Crm1複合体の解析による肝細胞癌発癌機構およびその治療法の解明

Crm1复合物分析阐明肝癌发生机制及治疗方法

• 批准号: 19790962
• 负责人: 榎本 武治
• 金额: $ 2.34万
• 依托单位: St. Marianna University School of Medicine
• 依托单位国家: 日本
• 项目类别: Grant-in-Aid for Young Scientists (B)
• 财政年份: 2007
• 资助国家: 日本
• 起止时间: 2007 至 2008
• 项目状态: 已结题
• 来源: https://kaken.nii.ac.jp/grant/KAKENHI-PROJECT-19790962/
• 关键词: 癌; 蛋白質

肝細胞癌は肝臓にできる悪性腫瘍である原発性肝癌の約95%を占める疾患であり,原因としてB型肝炎,C型肝炎ウイルスが関係すると考えられている.世界的には、アジアとアフリカを中心として3億5千万人も持続感染しているB型肝炎ウイルスが原因となる肝細胞癌の患者数の方が,C型肝炎ウイルスよりまだ圧倒的に多いのが現状である.その原因として,B型肝炎ウィルスによる肝細胞癌発癌機構に最も関与することが報告されているタンパク質であるHepatitis B virus X proteinその機序としてタンパク質を核から細胞質へ輸送するという重要な機序に関わる核外輸送因子Crm1複合体がHBxを細胞質に輸送し,中心体分裂に不安定性を引き起こし発癌することが報告されている.ヌクレオフォスミン(NPM/B23)は5量体(オリゴマー)を形成する非常に安定したタンパク質であり,核と細胞質を往復し正常細胞では核内で見られる頻度が最も高い.以前より中心体分裂に関与することが知られていたが,最近になりNPMの細胞質への輸送能はCrm1複合体によってコントロールされていることが報告された.以上より,Crm1複合体に関わる二つのタンパク質がcomplexを形成することにより肝細胞癌発癌機構制御に大きく関わり,治療に応用される可能性が示唆される.HBxとNPMの接合部位の同定:pcDNA3myc3NPMとpcDNA3flag3HBxを作成し,この両タンパク質が結合する可能性があることが示唆された.現在,NPMとHBxの接合部位の同定のため,NPMの変異体を作成し細胞にpcDNA3flag3HBxと共発現させ,抗Flag抗体にて免疫沈降し,HBxとNPMに対する抗体でWestern blotting法を用いて接合部位の同定を行っている.Crm1複合体陰性作用下におけるHBxおよびNPMの局在:Crm1複合体に対して特異的に陰性の作用を示すLeptomicin Bの投与下に、HBxおよびNPMの局在についてを確認するため、pcDNA3myc3NPMとpcDNA3flag3HBxを細胞内で過剰発現させた.共焦点レーザースキャン顕微鏡を用いてその局在を同定した.
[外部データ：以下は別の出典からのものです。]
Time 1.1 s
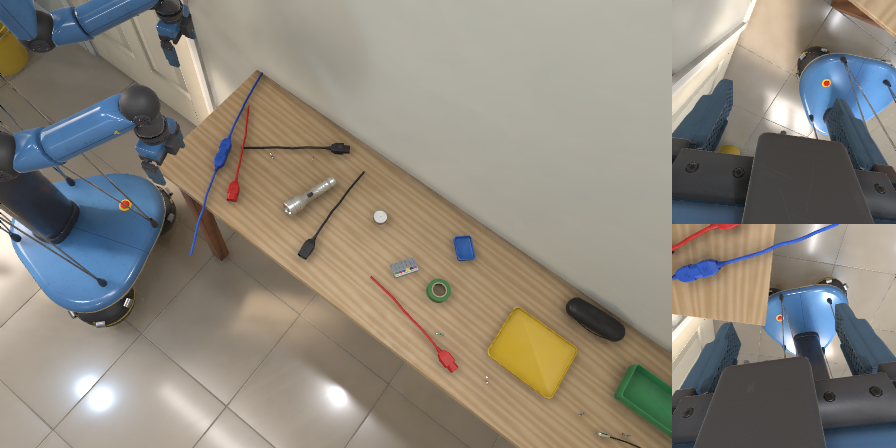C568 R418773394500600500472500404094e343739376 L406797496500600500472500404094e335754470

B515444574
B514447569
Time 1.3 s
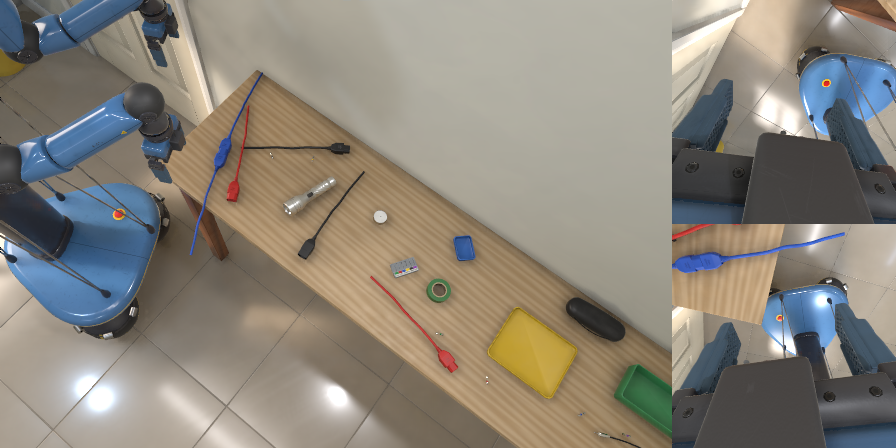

Hepatocellular carcinoma accounts for about 95% of primary liver cancer, and the causes include hepatitis B and hepatitis C. The number of patients with hepatocellular carcinoma (HCC) and the number of hepatitis C patients infected with hepatitis B are estimated to be 350 million worldwide. The mechanism of Hepatitis B virus X protein protein expression in hepatocellular carcinoma is reported to be the most important mechanism for the development of hepatocellular carcinoma. NPM/B23 is the most frequently observed in normal cells. In the past, the central body division was related to the transmission of information, but recently, the transmission of information from the cytoplasm of NPM to Crm1 complex was reported. The Crm1 complex is related to the formation of two kinds of protein complexes, and the possibility of therapeutic use is indicated. The identification of the junction site between HBx and NPM: pcDNA3 myc3NPM pcDNA3 flag 3HBx, and the possibility of binding of two kinds of protein complexes are indicated. Now,NPM and HBx binding site identification,NPM variant production, cell pcDNA3flag3HBx co-discovery, anti-Flag antibody immuno-precipitation,HBx and NPM antibody Western blotting method in the binding site identification, Crm1 complex negative effect, HBx and NPM in: Crm1 complex specific negative effect, Leptomicin B administration and lower, HBx and NPM in the detection, pcDNA3myc3NPM pcDNA3flag3HBx intracellular detection. A common focal point is a mirror.